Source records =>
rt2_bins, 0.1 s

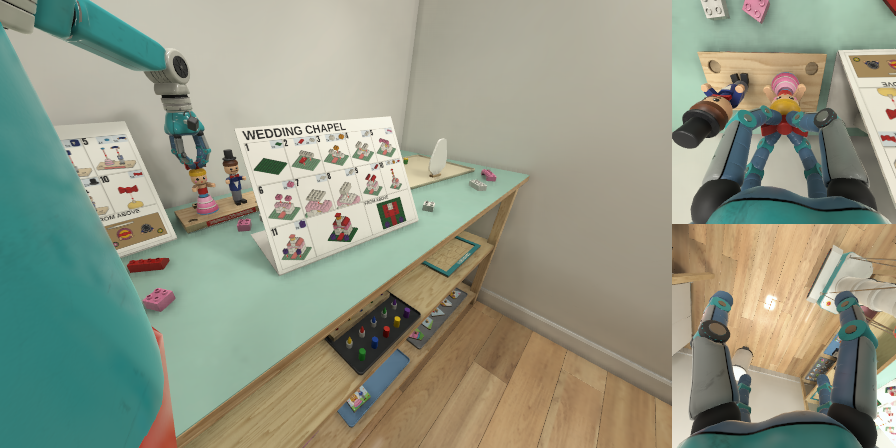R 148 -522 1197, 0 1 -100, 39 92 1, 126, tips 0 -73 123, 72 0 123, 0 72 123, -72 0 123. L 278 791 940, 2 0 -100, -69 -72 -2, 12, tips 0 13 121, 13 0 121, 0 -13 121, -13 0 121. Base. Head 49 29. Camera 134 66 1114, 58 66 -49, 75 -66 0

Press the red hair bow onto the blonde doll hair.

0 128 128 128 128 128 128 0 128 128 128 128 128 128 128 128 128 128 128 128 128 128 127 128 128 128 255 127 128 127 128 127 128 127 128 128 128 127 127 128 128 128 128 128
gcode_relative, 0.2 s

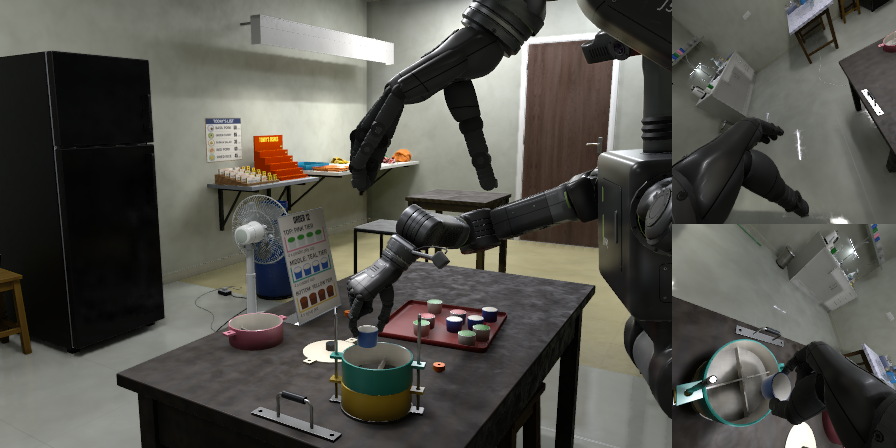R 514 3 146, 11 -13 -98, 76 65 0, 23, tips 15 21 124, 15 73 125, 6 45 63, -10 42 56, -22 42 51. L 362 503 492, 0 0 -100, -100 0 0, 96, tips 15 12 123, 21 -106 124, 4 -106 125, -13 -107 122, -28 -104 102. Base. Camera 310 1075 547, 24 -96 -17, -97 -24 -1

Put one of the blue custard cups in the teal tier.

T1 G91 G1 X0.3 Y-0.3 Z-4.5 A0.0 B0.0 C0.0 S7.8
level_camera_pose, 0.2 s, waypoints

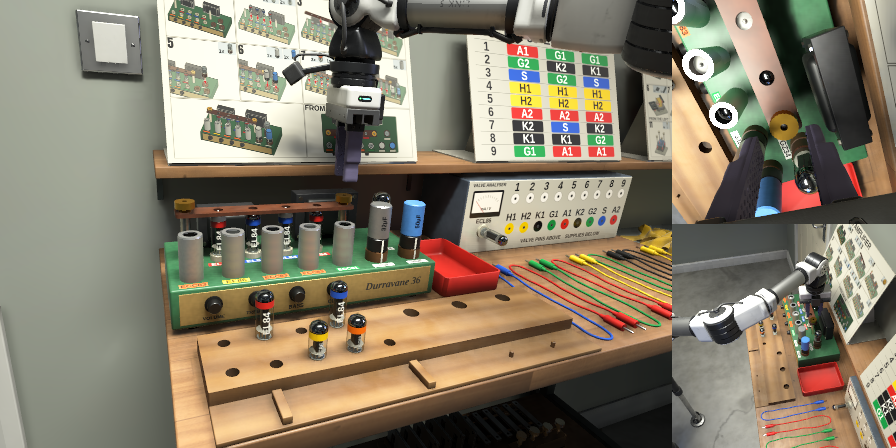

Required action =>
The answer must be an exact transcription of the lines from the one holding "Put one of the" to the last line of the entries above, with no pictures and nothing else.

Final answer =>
Put one of the blue custard cups in the teal tier.

T1 G91 G1 X0.3 Y-0.3 Z-4.5 A0.0 B0.0 C0.0 S7.8
level_camera_pose, 0.2 s, waypoints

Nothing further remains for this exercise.